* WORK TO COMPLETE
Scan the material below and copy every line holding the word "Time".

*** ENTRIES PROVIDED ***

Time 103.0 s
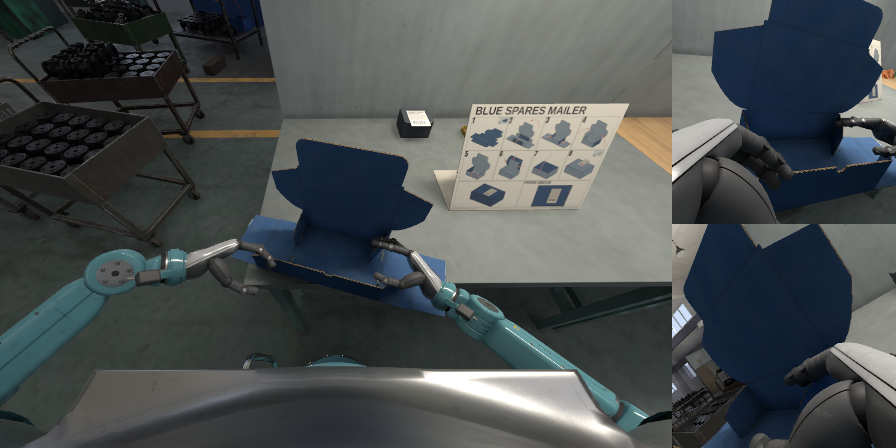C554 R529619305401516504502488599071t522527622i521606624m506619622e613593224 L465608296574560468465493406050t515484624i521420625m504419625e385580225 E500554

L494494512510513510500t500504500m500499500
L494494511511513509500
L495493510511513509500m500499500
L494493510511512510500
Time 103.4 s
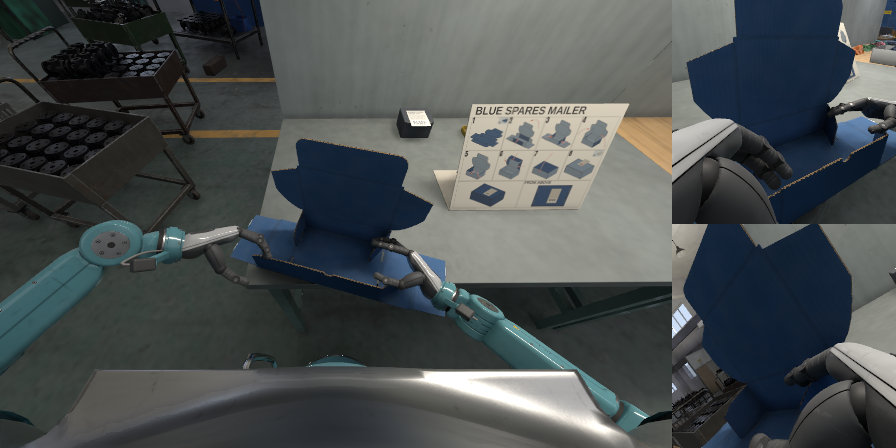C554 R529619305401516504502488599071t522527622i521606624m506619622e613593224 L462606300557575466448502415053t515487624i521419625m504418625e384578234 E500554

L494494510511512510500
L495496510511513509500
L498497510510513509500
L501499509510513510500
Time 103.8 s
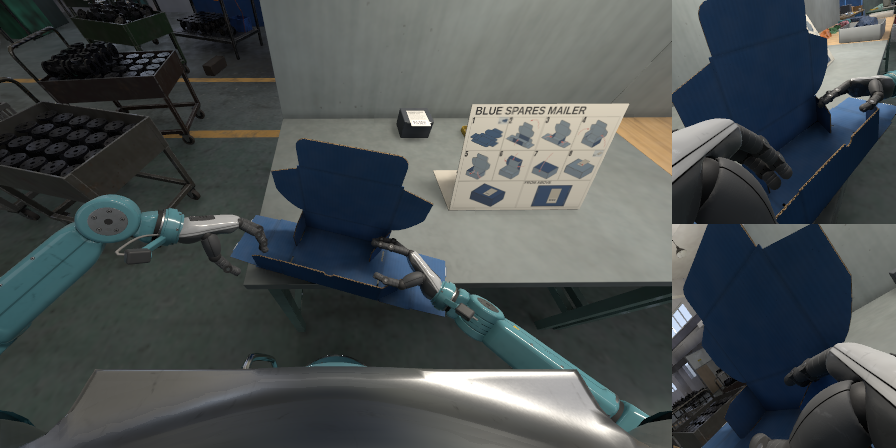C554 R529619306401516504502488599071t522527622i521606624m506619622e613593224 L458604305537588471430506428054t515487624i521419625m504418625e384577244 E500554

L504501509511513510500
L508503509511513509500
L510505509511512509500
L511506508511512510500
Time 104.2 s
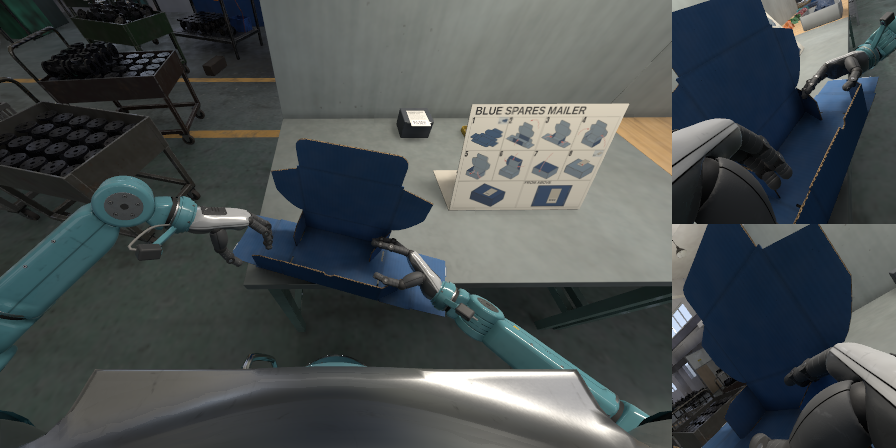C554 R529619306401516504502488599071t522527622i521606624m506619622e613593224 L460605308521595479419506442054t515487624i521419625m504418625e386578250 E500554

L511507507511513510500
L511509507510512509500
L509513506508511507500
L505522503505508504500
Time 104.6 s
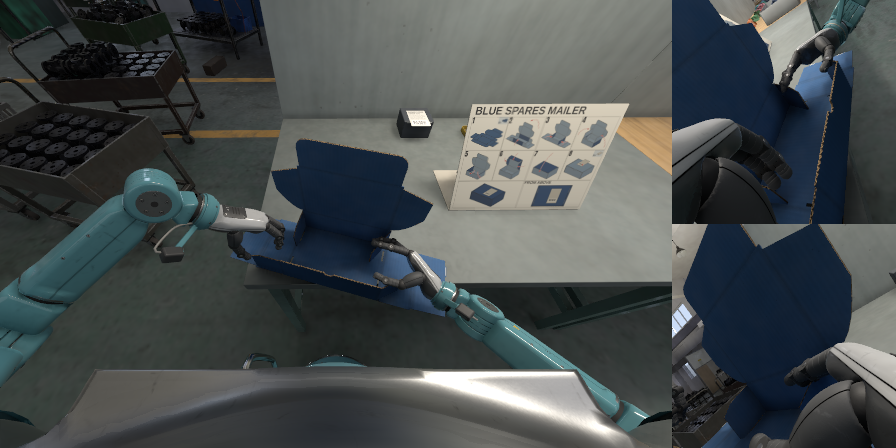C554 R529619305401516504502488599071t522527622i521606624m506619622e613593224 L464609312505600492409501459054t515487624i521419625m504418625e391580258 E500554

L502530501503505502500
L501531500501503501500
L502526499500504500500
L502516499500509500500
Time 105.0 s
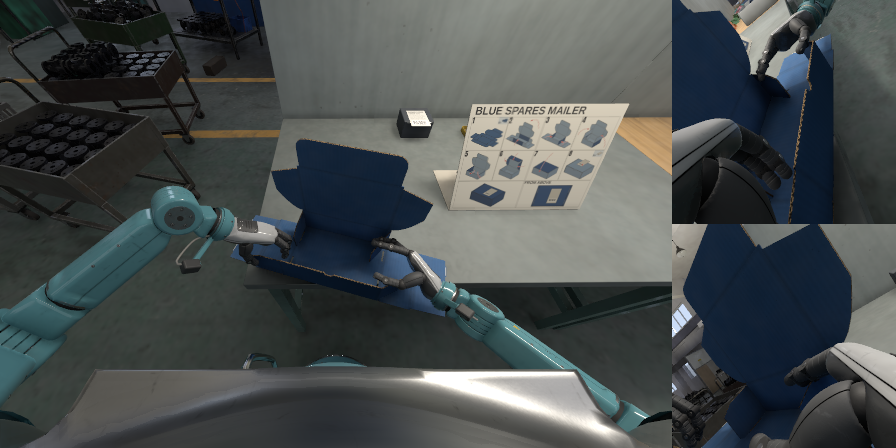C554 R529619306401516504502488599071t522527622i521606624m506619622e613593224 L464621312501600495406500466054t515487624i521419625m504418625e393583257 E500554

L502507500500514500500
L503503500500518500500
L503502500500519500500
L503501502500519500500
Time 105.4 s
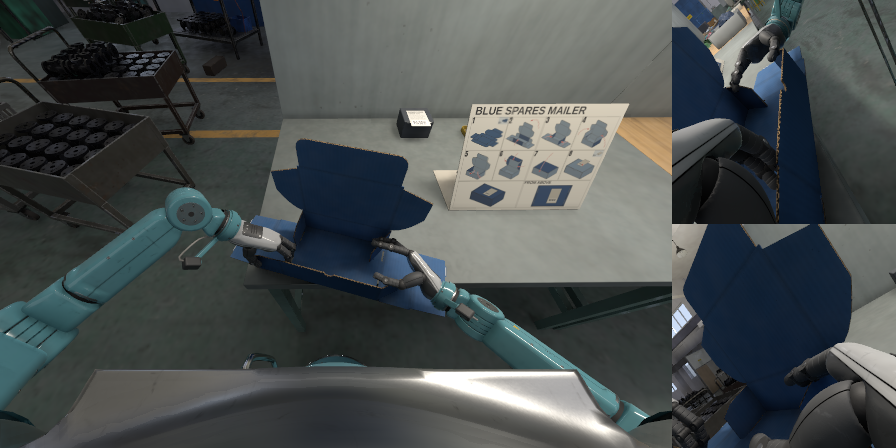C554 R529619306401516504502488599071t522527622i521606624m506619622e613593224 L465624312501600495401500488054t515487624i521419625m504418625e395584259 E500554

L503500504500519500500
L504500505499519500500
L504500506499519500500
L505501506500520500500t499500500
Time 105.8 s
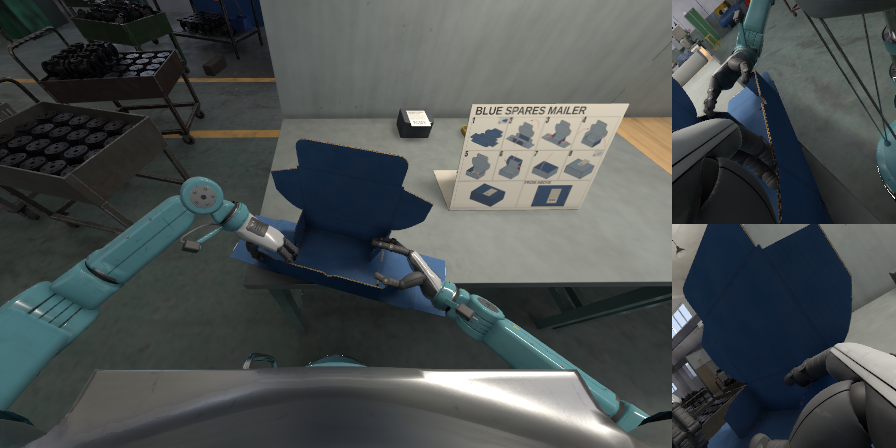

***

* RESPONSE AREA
Time 103.0 s
Time 103.4 s
Time 103.8 s
Time 104.2 s
Time 104.6 s
Time 105.0 s
Time 105.4 s
Time 105.8 s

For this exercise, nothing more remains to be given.